Liberato Manna

Liberato Manna Research Professor
Istituto Italiano di Tecnologia (IIT)
Via Morego, 30 16163 Genova, Italy.

Colloidal Inorganic Nanocrystals: their Synthesis, Assembly and the Study of their Chemical and Structural Transformations

Colloidal inorganic nanocrystals (NCs) are among the most exploited nanomaterials to date due to their extreme versatility. Research on NCs went through much advancement in the last fifteen years, for example in the synthesis, which opened up the possibility to control their size, shape and topology in chemical composition. An additional step forward was the creation of a wide range of superstructures from the assembly of such NCs, which can be thought of as new types of artificial solids. This, coupled with the possibility to replace the native ligands on the surface of the NCs with shorter molecules, down to single atom ligands, has conferred unique electrical features to films of NCs that make them attractive for low cost alternatives to many technologies. Progress also came from the study of chemical transformations in nanostructures, most notably via cation exchange, which involves replacement of the sublattice of cations in a crystal with a new sublattice of different cations, while the sublattice of anions remains in place. The present lecture will highlight the recent progress (with emphasis on the contributions from our group) on synthesis, assembly and in the study of chemical and structural transformations in NCs.
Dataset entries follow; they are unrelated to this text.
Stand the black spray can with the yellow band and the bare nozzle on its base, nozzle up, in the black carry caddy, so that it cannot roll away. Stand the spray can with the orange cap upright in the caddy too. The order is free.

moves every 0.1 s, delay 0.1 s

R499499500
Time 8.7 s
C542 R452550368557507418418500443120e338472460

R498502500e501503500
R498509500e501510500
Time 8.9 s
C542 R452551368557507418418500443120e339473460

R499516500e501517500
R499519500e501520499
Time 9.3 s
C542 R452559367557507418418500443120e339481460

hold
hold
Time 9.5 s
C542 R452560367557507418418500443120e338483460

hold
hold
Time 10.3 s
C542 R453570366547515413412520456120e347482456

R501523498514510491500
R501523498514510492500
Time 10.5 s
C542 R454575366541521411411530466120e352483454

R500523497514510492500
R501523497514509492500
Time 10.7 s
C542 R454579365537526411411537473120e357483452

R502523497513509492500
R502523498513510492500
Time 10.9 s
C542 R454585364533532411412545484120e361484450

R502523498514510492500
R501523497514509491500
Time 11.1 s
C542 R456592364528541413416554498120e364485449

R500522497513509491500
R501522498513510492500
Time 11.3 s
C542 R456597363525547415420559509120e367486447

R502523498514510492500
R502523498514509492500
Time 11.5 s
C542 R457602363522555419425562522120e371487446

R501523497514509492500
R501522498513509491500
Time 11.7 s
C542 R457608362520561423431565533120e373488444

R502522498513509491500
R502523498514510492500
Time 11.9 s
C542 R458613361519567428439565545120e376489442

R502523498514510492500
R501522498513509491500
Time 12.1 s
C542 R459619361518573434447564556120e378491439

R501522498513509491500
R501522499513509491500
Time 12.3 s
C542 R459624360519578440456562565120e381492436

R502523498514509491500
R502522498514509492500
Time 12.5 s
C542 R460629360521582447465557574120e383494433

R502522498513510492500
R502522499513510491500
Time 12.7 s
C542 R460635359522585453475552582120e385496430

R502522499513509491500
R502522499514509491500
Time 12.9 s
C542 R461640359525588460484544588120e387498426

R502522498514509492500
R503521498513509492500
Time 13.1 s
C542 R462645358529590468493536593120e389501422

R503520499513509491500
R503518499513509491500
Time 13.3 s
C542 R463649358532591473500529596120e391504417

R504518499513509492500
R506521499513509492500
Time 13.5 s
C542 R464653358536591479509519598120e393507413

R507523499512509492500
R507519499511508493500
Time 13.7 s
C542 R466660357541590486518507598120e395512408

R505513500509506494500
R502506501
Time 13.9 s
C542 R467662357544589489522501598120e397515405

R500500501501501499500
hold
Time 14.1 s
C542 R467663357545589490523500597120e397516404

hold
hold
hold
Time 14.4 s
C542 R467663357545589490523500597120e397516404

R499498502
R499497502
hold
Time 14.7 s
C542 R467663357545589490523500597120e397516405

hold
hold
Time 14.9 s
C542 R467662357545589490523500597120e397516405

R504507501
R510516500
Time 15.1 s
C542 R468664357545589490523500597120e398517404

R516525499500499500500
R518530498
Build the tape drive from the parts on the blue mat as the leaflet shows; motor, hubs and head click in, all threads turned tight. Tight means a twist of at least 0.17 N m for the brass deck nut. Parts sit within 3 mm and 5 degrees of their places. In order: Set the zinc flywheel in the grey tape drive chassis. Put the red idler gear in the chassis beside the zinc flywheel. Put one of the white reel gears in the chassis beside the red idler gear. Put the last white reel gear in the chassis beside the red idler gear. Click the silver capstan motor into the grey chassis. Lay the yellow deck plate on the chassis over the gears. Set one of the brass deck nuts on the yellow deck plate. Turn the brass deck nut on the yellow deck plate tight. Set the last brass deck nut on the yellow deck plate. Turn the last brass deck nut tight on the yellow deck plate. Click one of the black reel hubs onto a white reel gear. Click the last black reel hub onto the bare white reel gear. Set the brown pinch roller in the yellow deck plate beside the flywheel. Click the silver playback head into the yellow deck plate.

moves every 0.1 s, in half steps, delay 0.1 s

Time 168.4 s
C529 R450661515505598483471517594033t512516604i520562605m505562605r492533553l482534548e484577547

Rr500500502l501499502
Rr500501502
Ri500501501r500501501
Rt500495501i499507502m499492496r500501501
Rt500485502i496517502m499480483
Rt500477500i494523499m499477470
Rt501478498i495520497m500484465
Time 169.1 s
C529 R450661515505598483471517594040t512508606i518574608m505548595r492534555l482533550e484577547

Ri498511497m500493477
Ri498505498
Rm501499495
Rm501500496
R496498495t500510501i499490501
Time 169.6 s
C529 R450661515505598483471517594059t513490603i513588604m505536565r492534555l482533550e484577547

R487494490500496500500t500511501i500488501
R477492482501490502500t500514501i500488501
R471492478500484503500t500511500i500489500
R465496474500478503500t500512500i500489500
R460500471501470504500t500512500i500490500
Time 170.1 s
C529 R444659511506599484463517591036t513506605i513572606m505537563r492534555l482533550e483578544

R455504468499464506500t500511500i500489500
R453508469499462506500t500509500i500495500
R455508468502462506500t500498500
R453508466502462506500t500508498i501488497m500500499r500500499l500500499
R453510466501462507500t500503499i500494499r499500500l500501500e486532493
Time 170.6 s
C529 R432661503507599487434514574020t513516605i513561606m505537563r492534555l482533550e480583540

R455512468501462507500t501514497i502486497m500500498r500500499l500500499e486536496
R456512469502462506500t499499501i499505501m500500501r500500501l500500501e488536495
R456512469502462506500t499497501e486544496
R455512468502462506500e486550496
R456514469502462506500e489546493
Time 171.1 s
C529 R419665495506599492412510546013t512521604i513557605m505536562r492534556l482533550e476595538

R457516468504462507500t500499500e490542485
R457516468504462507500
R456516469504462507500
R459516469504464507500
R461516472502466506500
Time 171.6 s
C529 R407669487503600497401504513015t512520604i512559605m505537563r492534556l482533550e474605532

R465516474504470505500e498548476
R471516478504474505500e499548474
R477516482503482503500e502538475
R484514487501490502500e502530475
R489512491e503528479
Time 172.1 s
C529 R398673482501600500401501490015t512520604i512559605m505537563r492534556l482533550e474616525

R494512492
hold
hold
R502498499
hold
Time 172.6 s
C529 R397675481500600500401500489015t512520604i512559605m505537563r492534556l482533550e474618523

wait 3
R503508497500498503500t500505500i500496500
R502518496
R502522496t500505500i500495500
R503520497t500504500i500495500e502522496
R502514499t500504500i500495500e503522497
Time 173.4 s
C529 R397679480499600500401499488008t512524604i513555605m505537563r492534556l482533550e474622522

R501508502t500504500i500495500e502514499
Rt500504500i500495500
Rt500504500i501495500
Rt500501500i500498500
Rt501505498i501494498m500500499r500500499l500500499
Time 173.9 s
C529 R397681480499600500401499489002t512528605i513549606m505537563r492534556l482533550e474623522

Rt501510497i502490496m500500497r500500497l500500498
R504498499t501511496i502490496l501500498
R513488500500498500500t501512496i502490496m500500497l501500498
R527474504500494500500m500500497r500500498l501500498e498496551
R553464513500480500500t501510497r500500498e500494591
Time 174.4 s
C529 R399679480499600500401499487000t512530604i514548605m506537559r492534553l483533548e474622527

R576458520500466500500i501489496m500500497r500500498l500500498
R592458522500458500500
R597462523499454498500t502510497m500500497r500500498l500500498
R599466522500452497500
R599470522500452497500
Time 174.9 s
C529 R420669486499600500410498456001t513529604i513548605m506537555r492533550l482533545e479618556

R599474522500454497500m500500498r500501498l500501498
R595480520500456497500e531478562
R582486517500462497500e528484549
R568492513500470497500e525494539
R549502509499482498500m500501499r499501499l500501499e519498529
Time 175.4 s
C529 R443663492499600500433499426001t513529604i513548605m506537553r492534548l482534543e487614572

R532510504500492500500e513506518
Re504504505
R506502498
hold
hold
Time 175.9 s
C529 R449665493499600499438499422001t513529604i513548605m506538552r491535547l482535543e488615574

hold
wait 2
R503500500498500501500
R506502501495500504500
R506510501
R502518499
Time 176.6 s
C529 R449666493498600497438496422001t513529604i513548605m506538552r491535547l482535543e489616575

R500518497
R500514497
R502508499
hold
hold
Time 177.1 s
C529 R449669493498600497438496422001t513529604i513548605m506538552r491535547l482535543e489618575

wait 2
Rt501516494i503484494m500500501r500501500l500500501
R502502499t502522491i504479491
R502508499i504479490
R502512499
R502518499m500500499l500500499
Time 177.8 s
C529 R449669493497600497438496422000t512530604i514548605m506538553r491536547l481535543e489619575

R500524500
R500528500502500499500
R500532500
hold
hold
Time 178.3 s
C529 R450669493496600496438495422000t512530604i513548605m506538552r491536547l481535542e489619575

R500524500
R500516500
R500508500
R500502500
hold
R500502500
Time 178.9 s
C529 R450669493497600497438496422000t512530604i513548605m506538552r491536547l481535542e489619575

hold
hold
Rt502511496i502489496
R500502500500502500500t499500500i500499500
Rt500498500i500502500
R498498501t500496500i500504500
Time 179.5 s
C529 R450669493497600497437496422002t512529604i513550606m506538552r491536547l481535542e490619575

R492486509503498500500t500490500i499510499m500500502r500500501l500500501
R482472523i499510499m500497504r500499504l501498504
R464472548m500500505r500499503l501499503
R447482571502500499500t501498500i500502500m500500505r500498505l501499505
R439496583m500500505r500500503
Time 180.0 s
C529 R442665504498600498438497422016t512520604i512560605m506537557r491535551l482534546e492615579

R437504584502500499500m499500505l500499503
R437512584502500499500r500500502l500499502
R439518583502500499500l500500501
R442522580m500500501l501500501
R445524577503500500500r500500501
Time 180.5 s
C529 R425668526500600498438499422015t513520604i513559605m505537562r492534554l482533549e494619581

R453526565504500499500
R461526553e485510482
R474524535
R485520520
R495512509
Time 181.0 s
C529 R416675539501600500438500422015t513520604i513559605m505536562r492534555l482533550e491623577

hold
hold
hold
Dr. Liberato Manna received his MSc in Chemistry from the University of Bari (Italy) in 1996 and his PhD in Chemical Sciences from the same University in 2001. During his PhD studies, and later as postdoctoral fellow, he worked at the University of California Berkeley (USA). In 2003 he moved back to Italy, as staff scientist at the National Nanotechnology Lab of CNR-INFM in Lecce, (Italy) where he became later responsible for the Nanochemistry Division in 2006. In April 2009 he moved to the Istituto Italiano di Tecnologia in Genova as head of the Nanochemistry Department. Since November 2010 he is also professor of Quantum Nanoscience at the Kavli Institute of Nanoscience at TU Delft (Netherlands). His research interests are the advanced synthesis, structural characterization and assembly of inorganic nanostructures, with emphasis on the development of complex, three dimensional nano-hetero-structures for applications in energy, photonics and biology. He pioneered the field of shape control of nanoparticles, with nanorods, branched nanocrystals and nanoparticle heterostructures, their surface functionalization, as well as the assembly of nanocrystals such as rods and octapods in ordered superstructures. As of January 2013 Liberato Manna has about 170 publications in chemistry, materials science and nanoscience, contributed to 15 book chapters, and holds ten patents and fourteen patent applications in nanotechnology. Among the various prizes, he received the “Lawrence Berkeley Lab (LBL) Technology Transfer” award in 2002, the “INFM young investigator” award in 2007, the “R&D 100” award in 2009 as a member of the LBL Berkeley team for “Nanocrystal Solar Cells”, the “Journal of Materials Chemistry Lectureship” award in 2011 and the 2013 ACS “Early Career Award in Experimental Physical Chemistry”. He was recently ranked among the top 100 Chemists worldwide of the last decade by Thomson Reuters (ISI). He is (and has been) involved in several EU projects, including one (2005-2008) in which he was coordinator. Also, in 2009 he was recipient of a European Research Council (ERC) starting research grant for carrying out research on nanocomposite architectures, and in late 2013 he was recipient of a European Research Council (ERC) consolidator research grant on the study of chemical transformations in nanocrystals.